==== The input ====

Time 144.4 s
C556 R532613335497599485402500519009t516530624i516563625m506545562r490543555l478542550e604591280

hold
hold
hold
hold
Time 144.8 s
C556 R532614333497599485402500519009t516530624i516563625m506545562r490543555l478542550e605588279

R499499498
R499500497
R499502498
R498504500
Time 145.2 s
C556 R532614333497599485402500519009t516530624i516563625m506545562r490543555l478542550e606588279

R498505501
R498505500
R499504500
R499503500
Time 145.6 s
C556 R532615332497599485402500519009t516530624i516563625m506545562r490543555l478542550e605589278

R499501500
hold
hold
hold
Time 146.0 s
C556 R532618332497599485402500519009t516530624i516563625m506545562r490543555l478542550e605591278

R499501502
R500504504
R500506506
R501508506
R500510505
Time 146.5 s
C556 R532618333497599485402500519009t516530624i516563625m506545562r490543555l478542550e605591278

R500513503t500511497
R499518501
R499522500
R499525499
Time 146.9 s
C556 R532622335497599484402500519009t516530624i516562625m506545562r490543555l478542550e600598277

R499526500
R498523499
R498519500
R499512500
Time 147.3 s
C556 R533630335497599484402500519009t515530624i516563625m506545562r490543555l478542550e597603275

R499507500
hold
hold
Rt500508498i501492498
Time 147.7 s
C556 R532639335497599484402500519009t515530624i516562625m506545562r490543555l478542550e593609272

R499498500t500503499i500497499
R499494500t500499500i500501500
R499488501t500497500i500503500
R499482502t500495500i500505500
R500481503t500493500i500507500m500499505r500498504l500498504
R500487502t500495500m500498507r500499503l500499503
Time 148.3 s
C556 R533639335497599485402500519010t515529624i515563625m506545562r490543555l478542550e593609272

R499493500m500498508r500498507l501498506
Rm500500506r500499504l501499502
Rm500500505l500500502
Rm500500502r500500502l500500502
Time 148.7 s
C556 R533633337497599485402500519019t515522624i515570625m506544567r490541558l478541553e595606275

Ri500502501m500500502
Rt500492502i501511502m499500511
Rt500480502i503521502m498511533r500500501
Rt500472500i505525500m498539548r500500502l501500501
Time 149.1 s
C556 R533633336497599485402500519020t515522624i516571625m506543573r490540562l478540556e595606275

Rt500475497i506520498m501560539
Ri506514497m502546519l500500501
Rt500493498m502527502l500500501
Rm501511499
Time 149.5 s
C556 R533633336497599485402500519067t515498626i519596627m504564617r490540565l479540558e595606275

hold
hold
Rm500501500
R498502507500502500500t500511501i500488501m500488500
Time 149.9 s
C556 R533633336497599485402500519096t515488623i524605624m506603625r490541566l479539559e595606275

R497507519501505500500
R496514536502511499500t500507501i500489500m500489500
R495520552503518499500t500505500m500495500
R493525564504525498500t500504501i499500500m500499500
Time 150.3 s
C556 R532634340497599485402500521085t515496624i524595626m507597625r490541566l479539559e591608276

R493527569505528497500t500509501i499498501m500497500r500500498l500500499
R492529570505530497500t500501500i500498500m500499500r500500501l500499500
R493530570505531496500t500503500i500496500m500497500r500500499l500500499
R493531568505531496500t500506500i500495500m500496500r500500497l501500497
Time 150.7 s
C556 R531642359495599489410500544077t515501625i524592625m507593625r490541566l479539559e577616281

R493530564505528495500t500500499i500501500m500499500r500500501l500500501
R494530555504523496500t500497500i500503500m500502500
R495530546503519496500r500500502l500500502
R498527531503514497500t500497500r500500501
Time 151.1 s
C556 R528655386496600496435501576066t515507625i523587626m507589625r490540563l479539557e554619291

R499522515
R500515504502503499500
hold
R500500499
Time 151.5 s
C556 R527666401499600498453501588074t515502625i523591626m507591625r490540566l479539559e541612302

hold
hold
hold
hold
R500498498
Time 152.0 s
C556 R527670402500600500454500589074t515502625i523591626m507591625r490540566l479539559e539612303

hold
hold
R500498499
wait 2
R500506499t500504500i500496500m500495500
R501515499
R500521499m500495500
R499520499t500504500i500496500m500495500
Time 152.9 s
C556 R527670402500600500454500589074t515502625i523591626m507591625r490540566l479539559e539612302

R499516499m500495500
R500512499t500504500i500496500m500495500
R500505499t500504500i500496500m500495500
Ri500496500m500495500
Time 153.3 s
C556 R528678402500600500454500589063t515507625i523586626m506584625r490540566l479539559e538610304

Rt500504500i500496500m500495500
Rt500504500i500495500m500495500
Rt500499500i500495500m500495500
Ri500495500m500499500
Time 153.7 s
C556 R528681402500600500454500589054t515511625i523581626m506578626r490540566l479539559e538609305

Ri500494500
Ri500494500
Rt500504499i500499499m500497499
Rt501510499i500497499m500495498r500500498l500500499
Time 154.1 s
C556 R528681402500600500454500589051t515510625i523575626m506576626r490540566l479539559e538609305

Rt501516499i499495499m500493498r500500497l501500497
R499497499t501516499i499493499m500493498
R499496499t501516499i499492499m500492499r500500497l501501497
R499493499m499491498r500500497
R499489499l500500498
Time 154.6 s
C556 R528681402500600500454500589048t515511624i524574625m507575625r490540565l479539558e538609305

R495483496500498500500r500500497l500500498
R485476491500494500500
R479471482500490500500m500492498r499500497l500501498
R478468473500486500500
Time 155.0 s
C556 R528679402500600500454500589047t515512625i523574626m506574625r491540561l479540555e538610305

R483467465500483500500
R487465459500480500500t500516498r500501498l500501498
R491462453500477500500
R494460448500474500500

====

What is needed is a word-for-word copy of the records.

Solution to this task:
Time 144.4 s
C556 R532613335497599485402500519009t516530624i516563625m506545562r490543555l478542550e604591280

hold
hold
hold
hold
Time 144.8 s
C556 R532614333497599485402500519009t516530624i516563625m506545562r490543555l478542550e605588279

R499499498
R499500497
R499502498
R498504500
Time 145.2 s
C556 R532614333497599485402500519009t516530624i516563625m506545562r490543555l478542550e606588279

R498505501
R498505500
R499504500
R499503500
Time 145.6 s
C556 R532615332497599485402500519009t516530624i516563625m506545562r490543555l478542550e605589278

R499501500
hold
hold
hold
Time 146.0 s
C556 R532618332497599485402500519009t516530624i516563625m506545562r490543555l478542550e605591278

R499501502
R500504504
R500506506
R501508506
R500510505
Time 146.5 s
C556 R532618333497599485402500519009t516530624i516563625m506545562r490543555l478542550e605591278

R500513503t500511497
R499518501
R499522500
R499525499
Time 146.9 s
C556 R532622335497599484402500519009t516530624i516562625m506545562r490543555l478542550e600598277

R499526500
R498523499
R498519500
R499512500
Time 147.3 s
C556 R533630335497599484402500519009t515530624i516563625m506545562r490543555l478542550e597603275

R499507500
hold
hold
Rt500508498i501492498
Time 147.7 s
C556 R532639335497599484402500519009t515530624i516562625m506545562r490543555l478542550e593609272

R499498500t500503499i500497499
R499494500t500499500i500501500
R499488501t500497500i500503500
R499482502t500495500i500505500
R500481503t500493500i500507500m500499505r500498504l500498504
R500487502t500495500m500498507r500499503l500499503
Time 148.3 s
C556 R533639335497599485402500519010t515529624i515563625m506545562r490543555l478542550e593609272

R499493500m500498508r500498507l501498506
Rm500500506r500499504l501499502
Rm500500505l500500502
Rm500500502r500500502l500500502
Time 148.7 s
C556 R533633337497599485402500519019t515522624i515570625m506544567r490541558l478541553e595606275

Ri500502501m500500502
Rt500492502i501511502m499500511
Rt500480502i503521502m498511533r500500501
Rt500472500i505525500m498539548r500500502l501500501
Time 149.1 s
C556 R533633336497599485402500519020t515522624i516571625m506543573r490540562l478540556e595606275

Rt500475497i506520498m501560539
Ri506514497m502546519l500500501
Rt500493498m502527502l500500501
Rm501511499
Time 149.5 s
C556 R533633336497599485402500519067t515498626i519596627m504564617r490540565l479540558e595606275

hold
hold
Rm500501500
R498502507500502500500t500511501i500488501m500488500
Time 149.9 s
C556 R533633336497599485402500519096t515488623i524605624m506603625r490541566l479539559e595606275

R497507519501505500500
R496514536502511499500t500507501i500489500m500489500
R495520552503518499500t500505500m500495500
R493525564504525498500t500504501i499500500m500499500
Time 150.3 s
C556 R532634340497599485402500521085t515496624i524595626m507597625r490541566l479539559e591608276

R493527569505528497500t500509501i499498501m500497500r500500498l500500499
R492529570505530497500t500501500i500498500m500499500r500500501l500499500
R493530570505531496500t500503500i500496500m500497500r500500499l500500499
R493531568505531496500t500506500i500495500m500496500r500500497l501500497
Time 150.7 s
C556 R531642359495599489410500544077t515501625i524592625m507593625r490541566l479539559e577616281

R493530564505528495500t500500499i500501500m500499500r500500501l500500501
R494530555504523496500t500497500i500503500m500502500
R495530546503519496500r500500502l500500502
R498527531503514497500t500497500r500500501
Time 151.1 s
C556 R528655386496600496435501576066t515507625i523587626m507589625r490540563l479539557e554619291

R499522515
R500515504502503499500
hold
R500500499
Time 151.5 s
C556 R527666401499600498453501588074t515502625i523591626m507591625r490540566l479539559e541612302

hold
hold
hold
hold
R500498498
Time 152.0 s
C556 R527670402500600500454500589074t515502625i523591626m507591625r490540566l479539559e539612303

hold
hold
R500498499
wait 2
R500506499t500504500i500496500m500495500
R501515499
R500521499m500495500
R499520499t500504500i500496500m500495500
Time 152.9 s
C556 R527670402500600500454500589074t515502625i523591626m507591625r490540566l479539559e539612302

R499516499m500495500
R500512499t500504500i500496500m500495500
R500505499t500504500i500496500m500495500
Ri500496500m500495500
Time 153.3 s
C556 R528678402500600500454500589063t515507625i523586626m506584625r490540566l479539559e538610304

Rt500504500i500496500m500495500
Rt500504500i500495500m500495500
Rt500499500i500495500m500495500
Ri500495500m500499500
Time 153.7 s
C556 R528681402500600500454500589054t515511625i523581626m506578626r490540566l479539559e538609305

Ri500494500
Ri500494500
Rt500504499i500499499m500497499
Rt501510499i500497499m500495498r500500498l500500499
Time 154.1 s
C556 R528681402500600500454500589051t515510625i523575626m506576626r490540566l479539559e538609305

Rt501516499i499495499m500493498r500500497l501500497
R499497499t501516499i499493499m500493498
R499496499t501516499i499492499m500492499r500500497l501501497
R499493499m499491498r500500497
R499489499l500500498
Time 154.6 s
C556 R528681402500600500454500589048t515511624i524574625m507575625r490540565l479539558e538609305

R495483496500498500500r500500497l500500498
R485476491500494500500
R479471482500490500500m500492498r499500497l500501498
R478468473500486500500
Time 155.0 s
C556 R528679402500600500454500589047t515512625i523574626m506574625r491540561l479540555e538610305

R483467465500483500500
R487465459500480500500t500516498r500501498l500501498
R491462453500477500500
R494460448500474500500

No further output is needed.